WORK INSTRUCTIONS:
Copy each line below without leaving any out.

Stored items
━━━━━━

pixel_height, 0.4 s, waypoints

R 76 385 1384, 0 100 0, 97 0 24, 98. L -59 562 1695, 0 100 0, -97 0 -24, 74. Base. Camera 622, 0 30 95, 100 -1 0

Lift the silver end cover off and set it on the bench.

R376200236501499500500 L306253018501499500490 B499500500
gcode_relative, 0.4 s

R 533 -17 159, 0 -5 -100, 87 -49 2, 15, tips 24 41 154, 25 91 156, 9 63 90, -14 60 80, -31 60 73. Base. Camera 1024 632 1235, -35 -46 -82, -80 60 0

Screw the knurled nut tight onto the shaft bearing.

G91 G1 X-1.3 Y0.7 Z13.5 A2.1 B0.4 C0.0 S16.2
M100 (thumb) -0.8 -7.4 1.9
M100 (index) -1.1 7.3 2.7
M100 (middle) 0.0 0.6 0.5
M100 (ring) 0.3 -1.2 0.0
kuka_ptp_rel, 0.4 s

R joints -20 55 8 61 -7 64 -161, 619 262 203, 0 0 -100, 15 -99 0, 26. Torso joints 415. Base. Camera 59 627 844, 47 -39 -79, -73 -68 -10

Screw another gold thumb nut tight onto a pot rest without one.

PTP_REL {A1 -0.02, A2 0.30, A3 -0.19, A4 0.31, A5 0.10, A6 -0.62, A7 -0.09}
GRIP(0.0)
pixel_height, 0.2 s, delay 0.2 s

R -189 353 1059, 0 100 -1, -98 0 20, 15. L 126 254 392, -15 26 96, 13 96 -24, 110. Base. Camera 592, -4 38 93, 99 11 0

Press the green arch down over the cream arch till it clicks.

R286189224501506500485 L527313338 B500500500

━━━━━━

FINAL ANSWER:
pixel_height, 0.4 s, waypoints

R 76 385 1384, 0 100 0, 97 0 24, 98. L -59 562 1695, 0 100 0, -97 0 -24, 74. Base. Camera 622, 0 30 95, 100 -1 0

Lift the silver end cover off and set it on the bench.

R376200236501499500500 L306253018501499500490 B499500500
gcode_relative, 0.4 s

R 533 -17 159, 0 -5 -100, 87 -49 2, 15, tips 24 41 154, 25 91 156, 9 63 90, -14 60 80, -31 60 73. Base. Camera 1024 632 1235, -35 -46 -82, -80 60 0

Screw the knurled nut tight onto the shaft bearing.

G91 G1 X-1.3 Y0.7 Z13.5 A2.1 B0.4 C0.0 S16.2
M100 (thumb) -0.8 -7.4 1.9
M100 (index) -1.1 7.3 2.7
M100 (middle) 0.0 0.6 0.5
M100 (ring) 0.3 -1.2 0.0
kuka_ptp_rel, 0.4 s

R joints -20 55 8 61 -7 64 -161, 619 262 203, 0 0 -100, 15 -99 0, 26. Torso joints 415. Base. Camera 59 627 844, 47 -39 -79, -73 -68 -10

Screw another gold thumb nut tight onto a pot rest without one.

PTP_REL {A1 -0.02, A2 0.30, A3 -0.19, A4 0.31, A5 0.10, A6 -0.62, A7 -0.09}
GRIP(0.0)
pixel_height, 0.2 s, delay 0.2 s

R -189 353 1059, 0 100 -1, -98 0 20, 15. L 126 254 392, -15 26 96, 13 96 -24, 110. Base. Camera 592, -4 38 93, 99 11 0

Press the green arch down over the cream arch till it clicks.

R286189224501506500485 L527313338 B500500500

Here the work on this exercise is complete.